The use of spinal MR angiography in evaluating patients prior to conventional catheter angiography of the spine has become a hot topic in recent years. Advantages that have been discussed include the decreased contrast load and radiation exposure because the angiographer can perform a targeted diagnostic and possibly therapeutic procedure. Even more recently, CT angiography has been employed in a similar role.
Treatment of dural fistulas is tailored to the functional anatomy of the vascular malformation. Treatment options include embolization, which can be therapeutic or pre-surgical, and surgical resection.
giovedì 9 agosto 2007
Wormian bones
Findings
There are numerous wormian bones (Figure 1, Figure 2, Figure 3, Figure 4, Figure 5, and Figure 6).

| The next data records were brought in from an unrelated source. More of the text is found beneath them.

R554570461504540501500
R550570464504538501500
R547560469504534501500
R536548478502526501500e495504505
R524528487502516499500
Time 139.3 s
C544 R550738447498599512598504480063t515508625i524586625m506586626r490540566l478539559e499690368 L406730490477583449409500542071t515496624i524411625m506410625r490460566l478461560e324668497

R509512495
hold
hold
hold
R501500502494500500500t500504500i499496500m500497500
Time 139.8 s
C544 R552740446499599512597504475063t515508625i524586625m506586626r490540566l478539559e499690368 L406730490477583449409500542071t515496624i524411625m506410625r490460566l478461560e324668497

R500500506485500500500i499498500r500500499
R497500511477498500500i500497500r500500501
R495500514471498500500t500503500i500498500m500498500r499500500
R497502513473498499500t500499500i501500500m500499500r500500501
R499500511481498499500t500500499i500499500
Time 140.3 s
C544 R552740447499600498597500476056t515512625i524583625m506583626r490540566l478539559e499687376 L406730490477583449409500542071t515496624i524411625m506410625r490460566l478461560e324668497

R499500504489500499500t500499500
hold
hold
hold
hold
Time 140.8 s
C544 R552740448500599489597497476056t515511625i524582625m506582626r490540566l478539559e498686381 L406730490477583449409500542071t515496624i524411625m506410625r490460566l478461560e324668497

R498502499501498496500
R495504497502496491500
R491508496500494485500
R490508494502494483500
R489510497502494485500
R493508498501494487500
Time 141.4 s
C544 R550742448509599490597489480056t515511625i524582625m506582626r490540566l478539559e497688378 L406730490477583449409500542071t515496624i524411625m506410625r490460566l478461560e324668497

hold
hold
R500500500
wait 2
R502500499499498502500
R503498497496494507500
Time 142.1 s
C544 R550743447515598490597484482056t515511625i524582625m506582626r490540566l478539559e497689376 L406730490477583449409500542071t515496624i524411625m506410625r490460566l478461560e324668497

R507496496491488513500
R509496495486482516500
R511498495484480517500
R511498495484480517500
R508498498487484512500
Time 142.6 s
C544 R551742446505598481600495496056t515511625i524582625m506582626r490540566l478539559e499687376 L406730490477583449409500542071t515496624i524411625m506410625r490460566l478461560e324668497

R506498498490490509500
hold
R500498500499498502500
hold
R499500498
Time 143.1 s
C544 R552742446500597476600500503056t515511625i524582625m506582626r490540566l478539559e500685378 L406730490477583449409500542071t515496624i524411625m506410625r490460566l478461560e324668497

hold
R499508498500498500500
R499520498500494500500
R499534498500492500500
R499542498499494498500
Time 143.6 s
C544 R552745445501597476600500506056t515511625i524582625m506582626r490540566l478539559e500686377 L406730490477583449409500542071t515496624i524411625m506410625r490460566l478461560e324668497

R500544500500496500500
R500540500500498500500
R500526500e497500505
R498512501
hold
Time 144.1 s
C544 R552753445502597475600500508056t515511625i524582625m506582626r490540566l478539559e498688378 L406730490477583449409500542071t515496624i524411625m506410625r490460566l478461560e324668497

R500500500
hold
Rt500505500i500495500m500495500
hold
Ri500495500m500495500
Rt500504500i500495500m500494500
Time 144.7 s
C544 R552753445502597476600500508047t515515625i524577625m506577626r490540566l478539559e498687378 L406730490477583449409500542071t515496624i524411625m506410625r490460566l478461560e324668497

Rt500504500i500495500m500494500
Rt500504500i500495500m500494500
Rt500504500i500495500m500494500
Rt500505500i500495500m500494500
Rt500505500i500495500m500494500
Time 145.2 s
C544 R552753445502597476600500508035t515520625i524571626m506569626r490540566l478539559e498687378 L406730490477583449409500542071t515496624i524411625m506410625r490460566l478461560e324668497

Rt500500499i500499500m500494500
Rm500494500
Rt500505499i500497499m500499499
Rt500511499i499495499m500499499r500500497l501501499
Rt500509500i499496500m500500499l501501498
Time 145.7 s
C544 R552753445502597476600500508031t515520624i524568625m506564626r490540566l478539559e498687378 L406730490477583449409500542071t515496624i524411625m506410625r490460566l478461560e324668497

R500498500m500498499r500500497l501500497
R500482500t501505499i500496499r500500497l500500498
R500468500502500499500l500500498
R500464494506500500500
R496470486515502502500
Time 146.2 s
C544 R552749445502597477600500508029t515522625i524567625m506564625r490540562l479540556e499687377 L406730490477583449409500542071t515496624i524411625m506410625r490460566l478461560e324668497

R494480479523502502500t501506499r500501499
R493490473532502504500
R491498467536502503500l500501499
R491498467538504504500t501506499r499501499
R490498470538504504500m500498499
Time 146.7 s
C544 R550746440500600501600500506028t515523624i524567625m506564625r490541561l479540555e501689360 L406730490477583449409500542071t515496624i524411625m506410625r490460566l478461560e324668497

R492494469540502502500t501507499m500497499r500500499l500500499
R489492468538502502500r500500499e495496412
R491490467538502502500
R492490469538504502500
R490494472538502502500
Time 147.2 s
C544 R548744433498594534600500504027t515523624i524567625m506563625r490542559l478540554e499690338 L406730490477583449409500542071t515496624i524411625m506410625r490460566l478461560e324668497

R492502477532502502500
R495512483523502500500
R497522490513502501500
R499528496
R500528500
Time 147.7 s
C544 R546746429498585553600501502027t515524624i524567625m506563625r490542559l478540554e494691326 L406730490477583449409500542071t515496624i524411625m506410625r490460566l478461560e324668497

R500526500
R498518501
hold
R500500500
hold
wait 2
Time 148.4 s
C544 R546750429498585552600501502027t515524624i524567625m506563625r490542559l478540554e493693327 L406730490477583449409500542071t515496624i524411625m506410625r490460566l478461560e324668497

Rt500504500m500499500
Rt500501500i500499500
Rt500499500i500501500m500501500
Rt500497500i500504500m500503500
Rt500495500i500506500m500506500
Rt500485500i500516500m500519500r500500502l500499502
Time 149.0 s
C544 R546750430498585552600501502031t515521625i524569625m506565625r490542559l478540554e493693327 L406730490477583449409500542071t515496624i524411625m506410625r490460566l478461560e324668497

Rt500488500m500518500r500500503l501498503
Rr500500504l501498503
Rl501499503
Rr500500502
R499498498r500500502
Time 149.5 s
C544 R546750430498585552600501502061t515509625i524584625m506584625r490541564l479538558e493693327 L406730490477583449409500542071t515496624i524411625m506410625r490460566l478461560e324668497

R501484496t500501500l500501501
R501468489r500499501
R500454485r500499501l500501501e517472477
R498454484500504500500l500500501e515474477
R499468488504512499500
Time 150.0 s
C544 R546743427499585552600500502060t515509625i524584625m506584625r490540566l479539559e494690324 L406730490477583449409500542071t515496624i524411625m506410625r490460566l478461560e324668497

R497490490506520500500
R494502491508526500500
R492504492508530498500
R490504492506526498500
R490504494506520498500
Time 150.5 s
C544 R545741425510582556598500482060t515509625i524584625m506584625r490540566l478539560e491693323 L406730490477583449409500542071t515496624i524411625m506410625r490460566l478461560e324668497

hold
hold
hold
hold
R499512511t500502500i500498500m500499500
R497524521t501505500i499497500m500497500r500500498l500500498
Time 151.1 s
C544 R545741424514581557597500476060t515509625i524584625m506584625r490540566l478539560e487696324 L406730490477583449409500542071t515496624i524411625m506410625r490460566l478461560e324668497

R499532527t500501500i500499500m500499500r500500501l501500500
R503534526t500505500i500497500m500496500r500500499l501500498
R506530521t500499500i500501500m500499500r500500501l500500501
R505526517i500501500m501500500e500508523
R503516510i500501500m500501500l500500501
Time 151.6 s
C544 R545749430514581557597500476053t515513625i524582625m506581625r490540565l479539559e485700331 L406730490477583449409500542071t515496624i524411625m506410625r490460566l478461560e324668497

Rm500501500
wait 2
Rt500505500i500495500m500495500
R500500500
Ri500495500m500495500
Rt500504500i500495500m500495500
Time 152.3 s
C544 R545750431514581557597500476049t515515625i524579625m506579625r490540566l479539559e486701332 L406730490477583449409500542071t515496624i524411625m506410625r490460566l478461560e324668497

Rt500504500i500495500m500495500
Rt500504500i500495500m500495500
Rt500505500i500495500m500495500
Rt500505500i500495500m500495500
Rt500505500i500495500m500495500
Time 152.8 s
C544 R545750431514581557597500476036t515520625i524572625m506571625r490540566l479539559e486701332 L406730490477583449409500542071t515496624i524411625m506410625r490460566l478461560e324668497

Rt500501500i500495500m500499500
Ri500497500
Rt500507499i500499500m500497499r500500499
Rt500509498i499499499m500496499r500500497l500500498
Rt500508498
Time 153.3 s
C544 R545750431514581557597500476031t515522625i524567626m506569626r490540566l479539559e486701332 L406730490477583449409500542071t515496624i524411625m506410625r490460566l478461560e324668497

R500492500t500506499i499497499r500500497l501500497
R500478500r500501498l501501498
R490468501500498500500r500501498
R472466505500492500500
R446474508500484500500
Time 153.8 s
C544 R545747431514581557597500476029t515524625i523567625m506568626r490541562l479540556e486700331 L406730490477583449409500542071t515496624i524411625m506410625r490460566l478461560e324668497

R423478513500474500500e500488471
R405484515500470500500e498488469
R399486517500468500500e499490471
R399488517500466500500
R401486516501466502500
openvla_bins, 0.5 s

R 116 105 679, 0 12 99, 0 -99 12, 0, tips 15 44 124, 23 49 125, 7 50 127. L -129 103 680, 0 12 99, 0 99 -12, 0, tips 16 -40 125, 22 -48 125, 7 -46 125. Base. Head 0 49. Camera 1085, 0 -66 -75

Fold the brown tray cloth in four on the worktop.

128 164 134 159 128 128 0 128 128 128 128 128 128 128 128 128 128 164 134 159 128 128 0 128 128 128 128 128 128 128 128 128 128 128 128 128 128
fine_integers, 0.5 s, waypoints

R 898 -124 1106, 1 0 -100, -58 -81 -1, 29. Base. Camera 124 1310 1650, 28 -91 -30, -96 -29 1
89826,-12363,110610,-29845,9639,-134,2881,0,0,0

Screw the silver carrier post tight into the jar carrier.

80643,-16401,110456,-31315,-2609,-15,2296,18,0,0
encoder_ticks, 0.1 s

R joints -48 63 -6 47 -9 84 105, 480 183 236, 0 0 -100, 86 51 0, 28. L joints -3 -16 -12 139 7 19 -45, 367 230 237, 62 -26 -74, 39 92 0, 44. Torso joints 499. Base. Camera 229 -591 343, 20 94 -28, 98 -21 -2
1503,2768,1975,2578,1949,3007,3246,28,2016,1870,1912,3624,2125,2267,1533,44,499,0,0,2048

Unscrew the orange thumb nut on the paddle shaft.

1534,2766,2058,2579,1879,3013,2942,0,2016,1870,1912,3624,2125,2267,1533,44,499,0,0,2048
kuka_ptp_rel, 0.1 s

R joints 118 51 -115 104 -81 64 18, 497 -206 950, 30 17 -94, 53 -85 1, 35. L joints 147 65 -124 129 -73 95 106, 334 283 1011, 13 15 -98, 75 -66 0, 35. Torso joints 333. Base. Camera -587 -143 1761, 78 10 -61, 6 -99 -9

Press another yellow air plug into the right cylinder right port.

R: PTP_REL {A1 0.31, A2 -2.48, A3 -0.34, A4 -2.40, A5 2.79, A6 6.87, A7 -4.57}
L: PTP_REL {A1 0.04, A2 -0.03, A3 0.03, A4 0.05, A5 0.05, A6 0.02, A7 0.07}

Wormian bones are within the sagittal suture (Figure 4) and the lambdoid sutures (Figure 5).
There is a metopic suture, which is an accessory frontal bone suture (Figure 4).
Diagnosis: Wormian bones
Wormian bones are secondary ossification centers within sutural lines. These characteristic locations should allow differentiation from fractures.
They occur most frequently in the lambdoid suture. They may present in normal infants up to the age of one year, and may be single or multiple. Associated pathologic entities include osteogenesis imperfecta, cleidocranial dysplasia, and hypothyroidism.
Other associations include pyknodysostosis, Down syndrome, progeria, hypophosphatasia, pachydermoperiostosis, otopalatodigital syndrome and Menke’s kinky hair syndrome.
This patient had normal variant Wormian bones without an associated diagnosis.